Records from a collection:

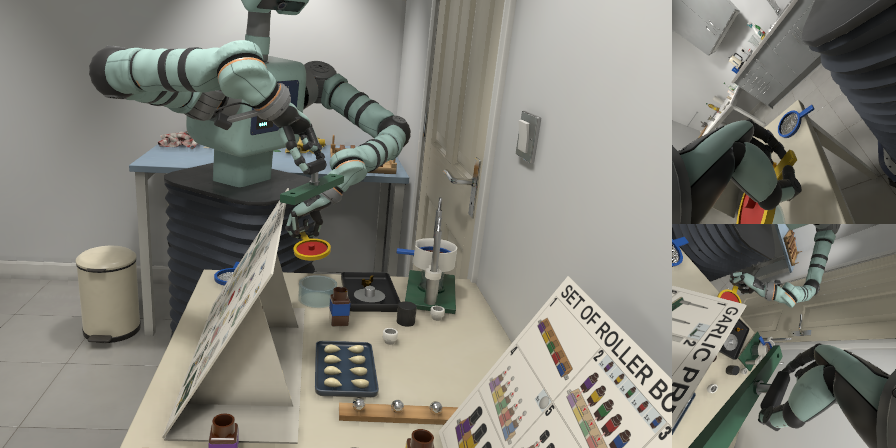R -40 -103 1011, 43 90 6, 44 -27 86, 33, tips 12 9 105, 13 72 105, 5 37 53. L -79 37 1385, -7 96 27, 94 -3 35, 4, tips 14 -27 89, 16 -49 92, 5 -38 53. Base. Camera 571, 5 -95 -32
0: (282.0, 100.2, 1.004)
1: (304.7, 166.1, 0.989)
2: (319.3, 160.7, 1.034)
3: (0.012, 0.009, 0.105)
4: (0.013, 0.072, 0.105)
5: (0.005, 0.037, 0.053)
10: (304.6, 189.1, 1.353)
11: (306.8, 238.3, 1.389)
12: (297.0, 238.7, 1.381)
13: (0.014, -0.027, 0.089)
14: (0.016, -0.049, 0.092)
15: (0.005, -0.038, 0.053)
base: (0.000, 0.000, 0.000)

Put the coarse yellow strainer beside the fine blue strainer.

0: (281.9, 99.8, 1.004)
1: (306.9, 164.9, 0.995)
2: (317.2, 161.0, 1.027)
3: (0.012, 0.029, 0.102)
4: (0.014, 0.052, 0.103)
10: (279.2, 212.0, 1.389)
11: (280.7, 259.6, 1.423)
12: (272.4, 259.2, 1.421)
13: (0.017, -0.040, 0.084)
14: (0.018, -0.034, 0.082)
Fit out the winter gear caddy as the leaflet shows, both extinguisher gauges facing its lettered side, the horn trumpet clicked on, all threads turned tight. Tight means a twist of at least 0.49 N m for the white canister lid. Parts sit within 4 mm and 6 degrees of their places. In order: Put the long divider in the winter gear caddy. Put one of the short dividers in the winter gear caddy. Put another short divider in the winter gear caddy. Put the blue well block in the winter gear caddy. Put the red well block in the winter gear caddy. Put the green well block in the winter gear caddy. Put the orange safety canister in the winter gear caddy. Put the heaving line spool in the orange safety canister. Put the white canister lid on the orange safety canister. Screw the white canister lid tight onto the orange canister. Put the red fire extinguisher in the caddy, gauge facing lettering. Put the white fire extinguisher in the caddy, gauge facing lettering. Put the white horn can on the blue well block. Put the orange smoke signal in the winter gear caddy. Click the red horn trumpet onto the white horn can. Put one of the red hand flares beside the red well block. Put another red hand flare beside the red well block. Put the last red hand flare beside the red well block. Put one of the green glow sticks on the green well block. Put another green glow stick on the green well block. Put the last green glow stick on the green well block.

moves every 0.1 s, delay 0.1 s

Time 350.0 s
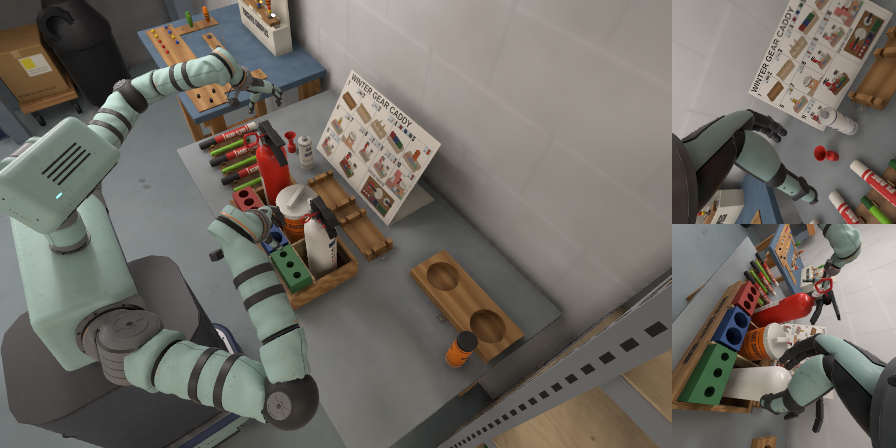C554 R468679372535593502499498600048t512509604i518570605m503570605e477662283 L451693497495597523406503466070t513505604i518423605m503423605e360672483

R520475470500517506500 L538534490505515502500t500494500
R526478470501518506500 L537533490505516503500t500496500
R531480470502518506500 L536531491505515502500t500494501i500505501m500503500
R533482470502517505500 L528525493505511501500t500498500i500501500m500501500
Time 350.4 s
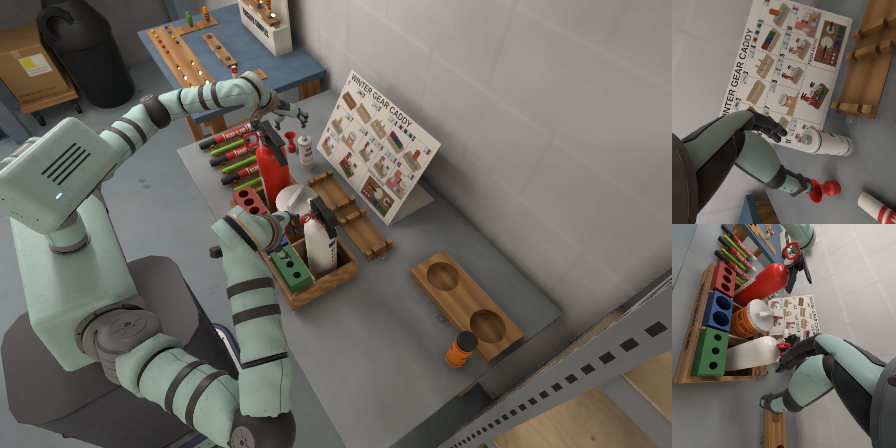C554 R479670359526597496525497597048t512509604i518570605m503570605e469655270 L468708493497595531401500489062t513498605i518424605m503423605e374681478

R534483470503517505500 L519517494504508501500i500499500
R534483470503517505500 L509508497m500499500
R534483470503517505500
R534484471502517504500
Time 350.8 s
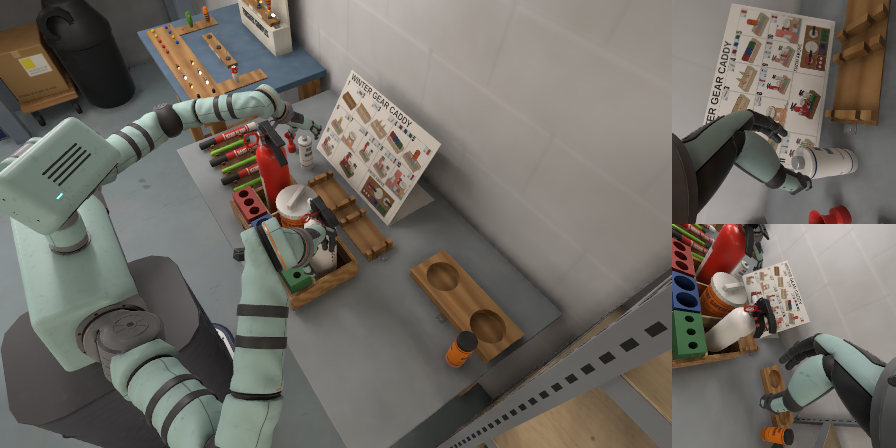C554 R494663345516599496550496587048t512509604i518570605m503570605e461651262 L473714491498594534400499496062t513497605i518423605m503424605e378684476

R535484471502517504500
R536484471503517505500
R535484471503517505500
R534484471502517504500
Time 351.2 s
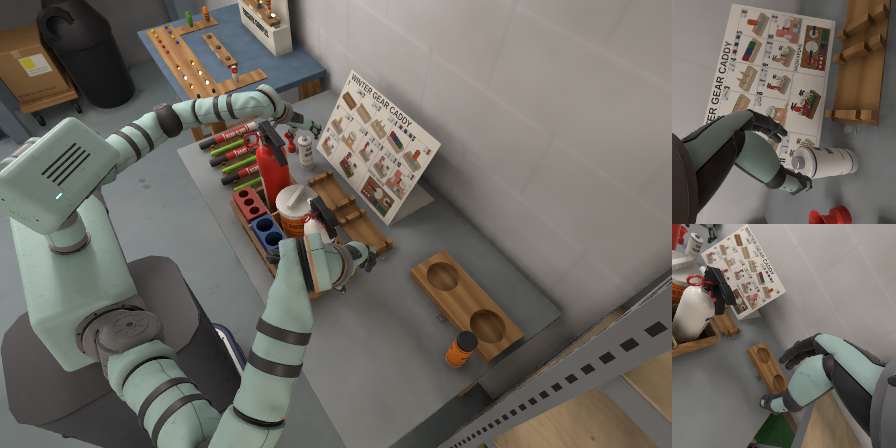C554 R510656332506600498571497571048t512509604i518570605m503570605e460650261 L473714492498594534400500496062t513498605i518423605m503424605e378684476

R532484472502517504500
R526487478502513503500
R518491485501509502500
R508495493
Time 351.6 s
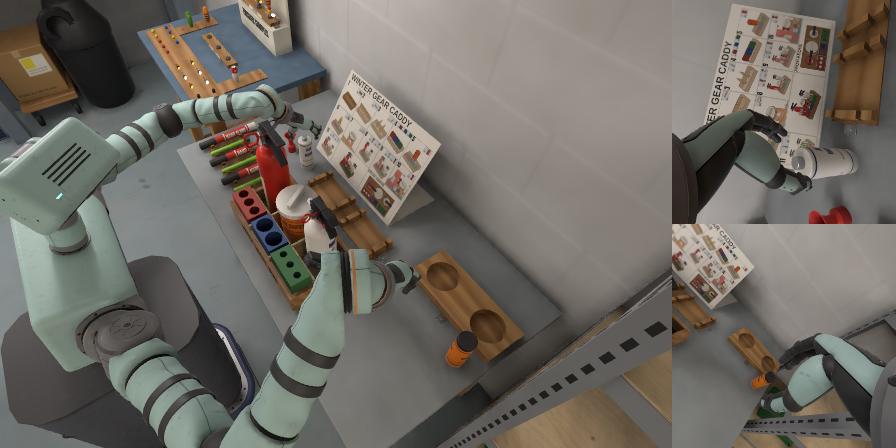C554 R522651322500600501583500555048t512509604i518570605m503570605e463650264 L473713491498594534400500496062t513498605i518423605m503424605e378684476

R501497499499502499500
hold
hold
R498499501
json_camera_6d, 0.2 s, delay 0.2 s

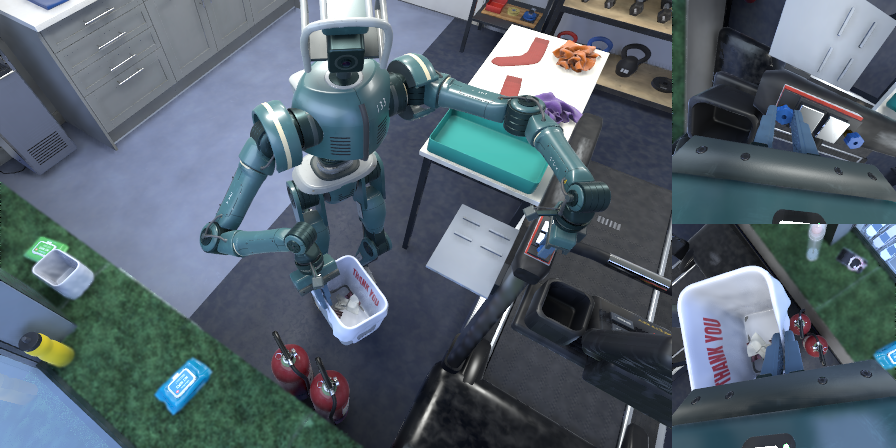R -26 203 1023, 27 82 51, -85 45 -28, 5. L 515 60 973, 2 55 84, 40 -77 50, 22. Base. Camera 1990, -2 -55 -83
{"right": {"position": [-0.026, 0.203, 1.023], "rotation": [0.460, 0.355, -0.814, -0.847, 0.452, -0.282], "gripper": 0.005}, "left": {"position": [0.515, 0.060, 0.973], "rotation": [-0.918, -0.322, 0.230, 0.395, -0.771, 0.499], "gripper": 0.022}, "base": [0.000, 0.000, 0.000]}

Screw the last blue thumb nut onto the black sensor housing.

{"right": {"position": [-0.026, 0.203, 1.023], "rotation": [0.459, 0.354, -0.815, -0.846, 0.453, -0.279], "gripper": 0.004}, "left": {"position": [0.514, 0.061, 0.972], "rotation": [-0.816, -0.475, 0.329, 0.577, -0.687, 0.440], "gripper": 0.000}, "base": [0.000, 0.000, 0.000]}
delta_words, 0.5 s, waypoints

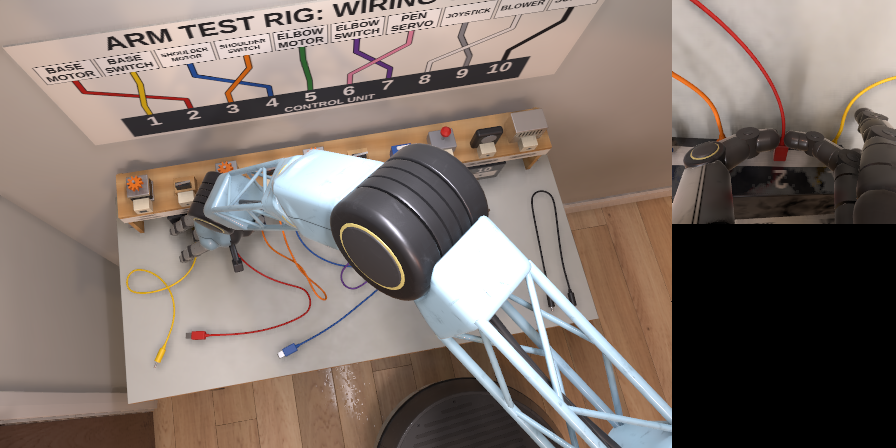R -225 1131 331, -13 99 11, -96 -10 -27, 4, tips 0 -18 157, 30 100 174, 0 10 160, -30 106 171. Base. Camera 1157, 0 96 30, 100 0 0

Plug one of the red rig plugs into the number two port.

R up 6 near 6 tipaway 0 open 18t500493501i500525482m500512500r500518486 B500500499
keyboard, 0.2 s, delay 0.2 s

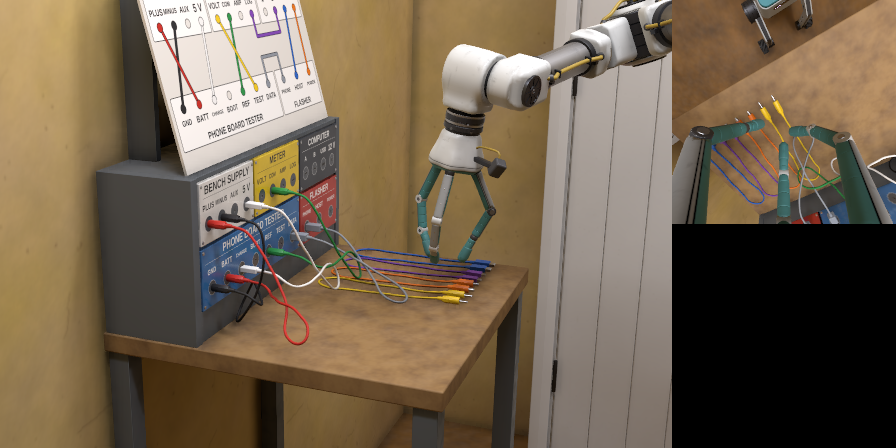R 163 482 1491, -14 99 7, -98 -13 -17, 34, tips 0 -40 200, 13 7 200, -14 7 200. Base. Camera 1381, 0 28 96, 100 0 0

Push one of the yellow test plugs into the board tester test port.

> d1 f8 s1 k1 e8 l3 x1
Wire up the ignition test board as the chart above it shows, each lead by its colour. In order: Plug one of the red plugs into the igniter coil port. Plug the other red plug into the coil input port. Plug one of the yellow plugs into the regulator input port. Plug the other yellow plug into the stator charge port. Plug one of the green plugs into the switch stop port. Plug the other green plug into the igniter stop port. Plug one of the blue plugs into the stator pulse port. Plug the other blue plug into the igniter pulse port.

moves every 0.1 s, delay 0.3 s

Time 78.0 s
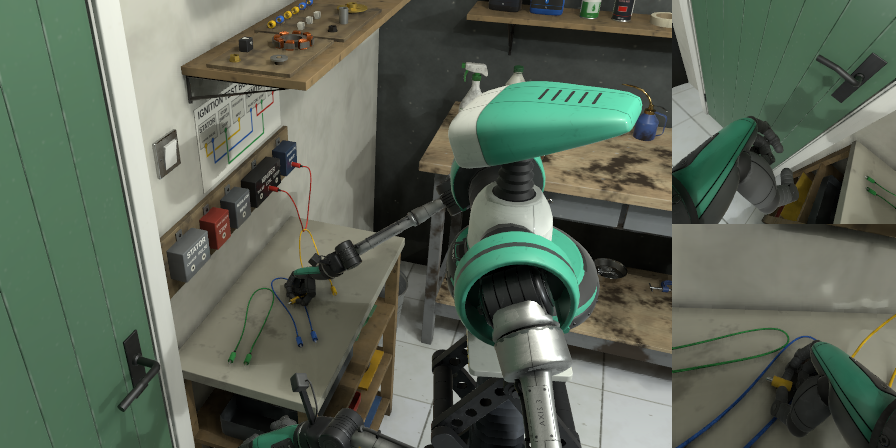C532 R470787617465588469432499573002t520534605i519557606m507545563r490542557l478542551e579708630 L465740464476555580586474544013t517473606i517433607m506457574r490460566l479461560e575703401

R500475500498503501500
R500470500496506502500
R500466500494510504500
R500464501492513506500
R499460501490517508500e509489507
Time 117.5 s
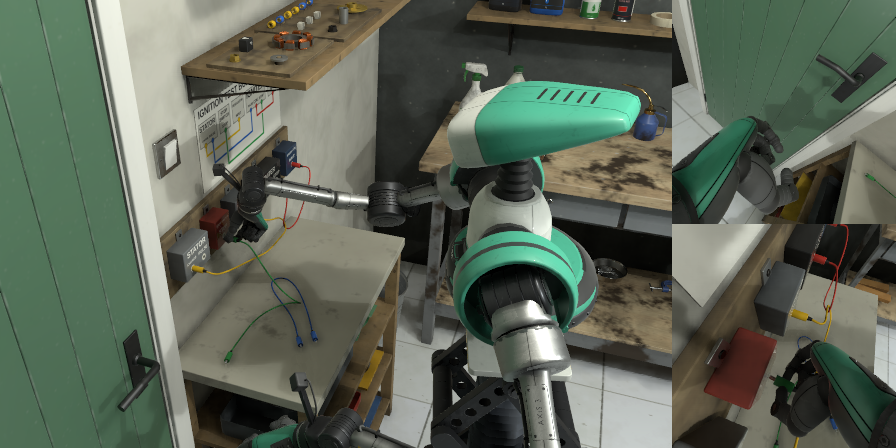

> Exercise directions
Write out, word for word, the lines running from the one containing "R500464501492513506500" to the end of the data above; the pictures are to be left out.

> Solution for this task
R500464501492513506500
R499460501490517508500e509489507
Time 117.5 s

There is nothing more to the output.